9.2 StopReplicaCommand处理流程

 

当broker stop或用户删除某replica时,KafkaServer会接受到StopReplicaRequest指令,此时会调用ReplicaManager的stopReplicas函数:
 
  1. def stopReplicas(stopReplicaRequest: StopReplicaRequest): (mutable.Map[TopicAndPartition, Short], Short) = {

  2. replicaStateChangeLock synchronized {

  3. val responseMap = new collection.mutable.HashMap[TopicAndPartition, Short]

  4. if(stopReplicaRequest.controllerEpoch < controllerEpoch) {

  5. stateChangeLogger.warn("Broker %d received stop replica request from an old controller epoch %d."

  6. .format(localBrokerId, stopReplicaRequest.controllerEpoch) +

  7. " Latest known controller epoch is %d " + controllerEpoch)

  8. (responseMap, ErrorMapping.StaleControllerEpochCode)

  9. } else {

  10. controllerEpoch = stopReplicaRequest.controllerEpoch

  11. // First stop fetchers for all partitions, then stop the corresponding replicas

  12. // 先通过FetcherManager停止相关partition的Fetcher线程

  13. replicaFetcherManager.removeFetcherForPartitions(stopReplicaRequest.partitions.map(r => TopicAndPartition(r.topic, r.partition)))

  14. for(topicAndPartition <- stopReplicaRequest.partitions){

  15. // 然后针对不同的 topicAndPartition stop 副本

  16. val errorCode = stopReplica(topicAndPartition.topic, topicAndPartition.partition, stopReplicaRequest.deletePartitions)

  17. responseMap.put(topicAndPartition, errorCode)

  18. }

  19. (responseMap, ErrorMapping.NoError)

  20. }

  21. }

  22. }

stopReplica在很多情况下是不需要真正删除replica的,比如宕机
 
  1. def stopReplica(topic: String, partitionId: Int, deletePartition: Boolean): Short = {

  2. stateChangeLogger.trace("Broker %d handling stop replica (delete=%s) for partition [%s,%d]".format(localBrokerId,

  3. deletePartition.toString, topic, partitionId))

  4. val errorCode = ErrorMapping.NoError

  5. getPartition(topic, partitionId) match {

  6. case Some(partition) =>

  7. if(deletePartition) { // 仅仅在deletePartition=true时,才会真正删除该partition

  8. val removedPartition = allPartitions.remove((topic, partitionId))

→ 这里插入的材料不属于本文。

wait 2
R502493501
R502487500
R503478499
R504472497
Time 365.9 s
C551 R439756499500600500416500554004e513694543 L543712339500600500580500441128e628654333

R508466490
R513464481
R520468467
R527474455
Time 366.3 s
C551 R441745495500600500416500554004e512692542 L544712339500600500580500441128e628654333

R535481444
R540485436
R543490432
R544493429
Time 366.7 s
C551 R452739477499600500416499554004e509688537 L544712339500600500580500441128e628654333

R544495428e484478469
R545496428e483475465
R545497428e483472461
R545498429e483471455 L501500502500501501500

  9. if (removedPartition != null)

  10. removedPartition.delete() // this will delete the local log

  11. }

  12. case None =>

  13. // Delete log and corresponding folders in case replica manager doesn't hold them anymore.

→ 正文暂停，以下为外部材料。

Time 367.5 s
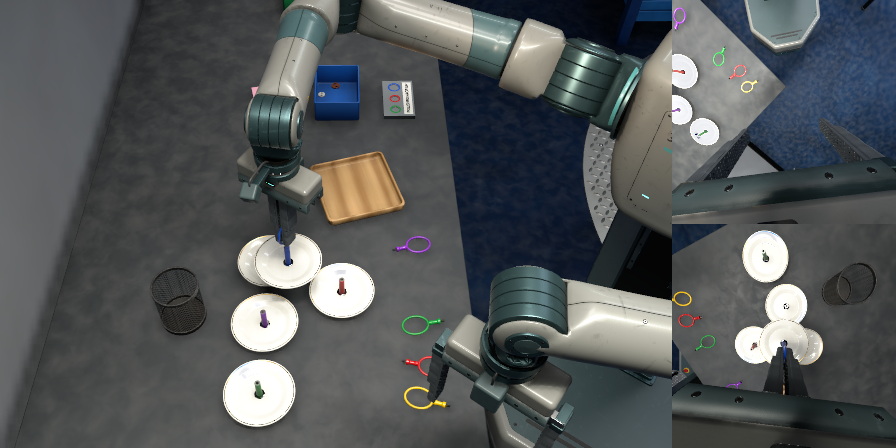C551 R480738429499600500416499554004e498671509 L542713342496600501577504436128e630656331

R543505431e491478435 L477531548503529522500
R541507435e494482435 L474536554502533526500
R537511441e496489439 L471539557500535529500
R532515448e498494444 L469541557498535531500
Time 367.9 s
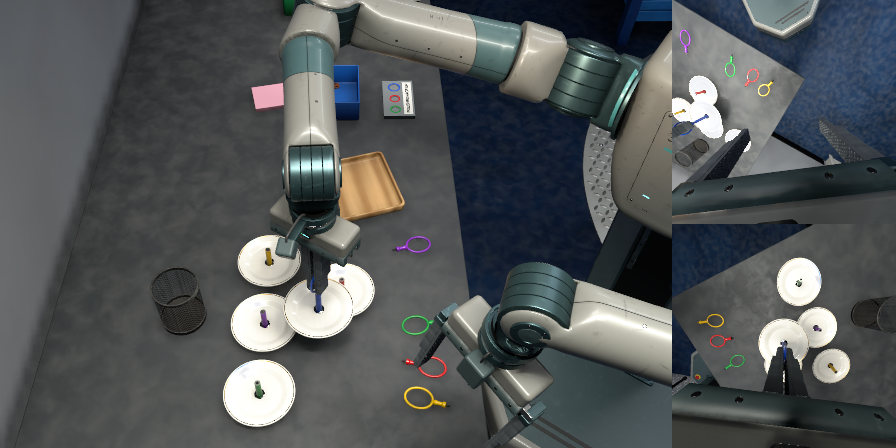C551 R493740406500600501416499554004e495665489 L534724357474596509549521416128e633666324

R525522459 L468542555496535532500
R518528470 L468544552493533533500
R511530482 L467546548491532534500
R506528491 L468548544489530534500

  14. // This could happen when topic is being deleted while broker is down and recovers.

  15. if(deletePartition) {

  16. val topicAndPartition = TopicAndPartition(topic, partitionId)

  17.  
  18. if(logManager.getLog(topicAndPartition).isDefined) {

  19. logManager.deleteLog(topicAndPartition)

  20. }

  21. }

  22. stateChangeLogger.trace("Broker %d ignoring stop replica (delete=%s) for partition [%s,%d] as replica doesn't exist on broker"

  23. .format(localBrokerId, deletePartition, topic, partitionId))

  24. }

  25. stateChangeLogger.trace("Broker %d finished handling stop replica (delete=%s) for partition [%s,%d]"

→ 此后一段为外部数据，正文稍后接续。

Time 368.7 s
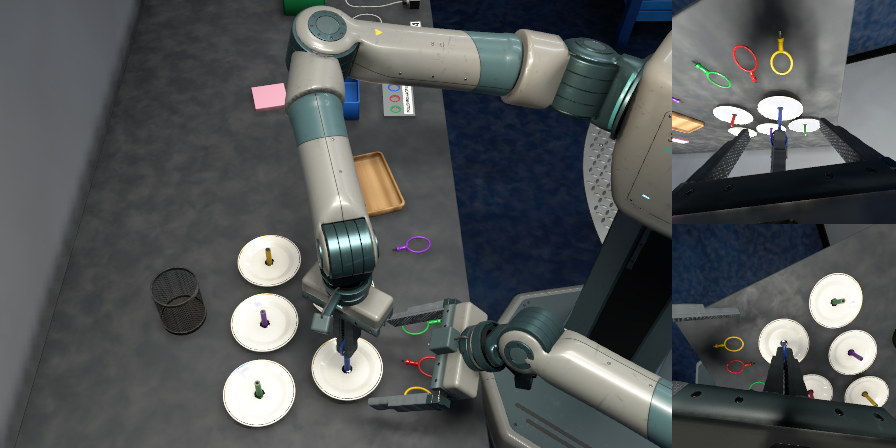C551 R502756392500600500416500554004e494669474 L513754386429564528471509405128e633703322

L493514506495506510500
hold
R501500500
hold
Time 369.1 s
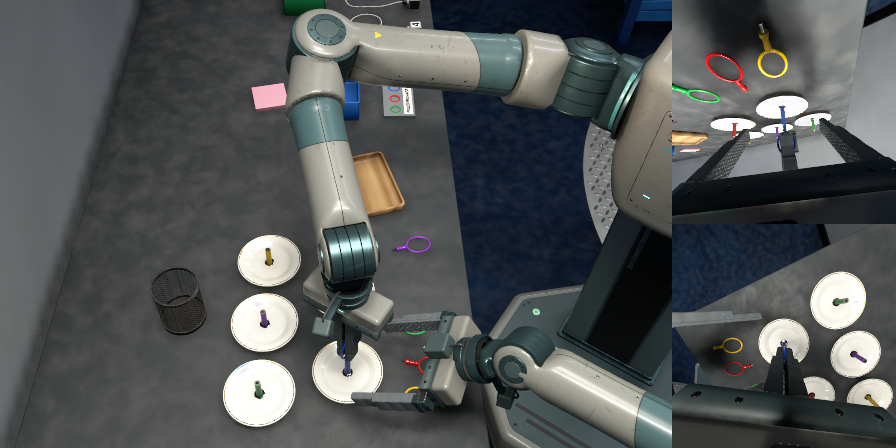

  26. .format(localBrokerId, deletePartition, topic, partitionId))

  27. errorCode

  28. }

 

9.3 maybeShrinkIsr处理流程

在启动的时候会开启maybeShrinkIsr任务供调度器调度,其主要作用是周期性检查isr中的SyncTime和SyncMessages来判断某些副本是否已经不在同步状态了。
 
 
  1. def startup() {

  2. // start ISR expiration thread

  3. scheduler.schedule("isr-expiration", maybeShrinkIsr, period = config.replicaLagTimeMaxMs, unit = TimeUnit.MILLISECONDS)

  4. }

  5. private def maybeShrinkIsr(): Unit = {

  6. trace("Evaluating ISR list of partitions to see which replicas can be removed from the ISR")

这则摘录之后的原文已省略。